As Hinduism, Islam, Judaism, and Sikhism are not structured on the basis of inclusive, unitary organizations at national or international levels they have not generated congregations or systems of parishes. Yet, temples, mosques, synagogues, and gurdwaras do function as ritual and pastoral centers for people living in their vicinity or choosing to visit them. Lacking strong integration into higher level organizations, however, these local centers are accountable either to their private owners or to their management committees. Consequently, their religious leaders are retained as professionals or qualified volunteers by local groups rather than as employees of ecclesiastical organizations at a higher level.

4.4 Recruitment And Training

In advanced industrial societies the attractions of work in positions of religious leadership are weakening, and the rate of applications for training as religious professionals has been declining since the middle of the twentieth century. At the same time, the characteristics of recruits to religious leadership in Christian churches have also changed. They now include a much greater proportion of women, of people over the age of 30, of people retiring early from other occupations, and of people from a wider range of ethnic and social class backgrounds. The ‘feminization’ of religious leadership is occurring in many churches in so far as the proportion of women entering theological training and Christian ministry has been rising steadily since the 1960s (Wallace 1992). Yet the upper echelons of most churches are still controlled by men, and there is evidence that various mechanisms still prevent women from enjoying genuinely equal opportunities for professional advancement.

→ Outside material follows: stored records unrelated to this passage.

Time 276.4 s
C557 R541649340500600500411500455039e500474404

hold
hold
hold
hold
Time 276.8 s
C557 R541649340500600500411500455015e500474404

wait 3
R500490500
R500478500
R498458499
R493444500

Women are even more strongly excluded from leadership roles in the other world religions, although they have been admitted to the rabbinate in some traditions of Judaism.

It is only in developing countries that there is still a relatively strong supply of young men and women for theological training and preparation for the ministry or monastic vows. The disproportionately large numbers of trainee priests and ministers originating in developing countries may mean that the organizational ‘center of gravity’ of some large Christian organizations is in process of shifting away from Europe and North America. In effect, the new international division of labor is affecting religious organizations as well as transnational businesses.

5. Questions About The Future

Three emerging trends in religious organizations call for special comment. The first concern settlers in countries of large-scale immigration who seek to establish their own faith communities or congregations (see Warner and Wittner 1998). How far will these communities conform with prevailing forms of religious organization in their new setting? How far will their forms of organization come under pressure to meet the criteria laid down by stage agencies if they wish to deliver health, welfare, or educational services? And to what extent will their forms of organization influence longer established religious groups?

The second concerns the effect of new information technologies on the capacity of religious organizations to extend their influence to virtually all parts of the world. Will satellite broadcasting, video recordings, and the Internet increase competition between religious organizations? And will they cultivate a globally standardized form of these organizations?

The third emerging trend is for the appeal of ‘special purpose’ agencies to cut across the boundaries between Christian congregations and between denominations in the USA, thereby making ideological differences within religious organizations more challenging than the differences between these organizations (see Wuthnow 1988). Is there evidence of this kind of restructuring in other world religions? Does this repositioning of organizational ‘fault lines’ facilitate or hinder transnational religious developments?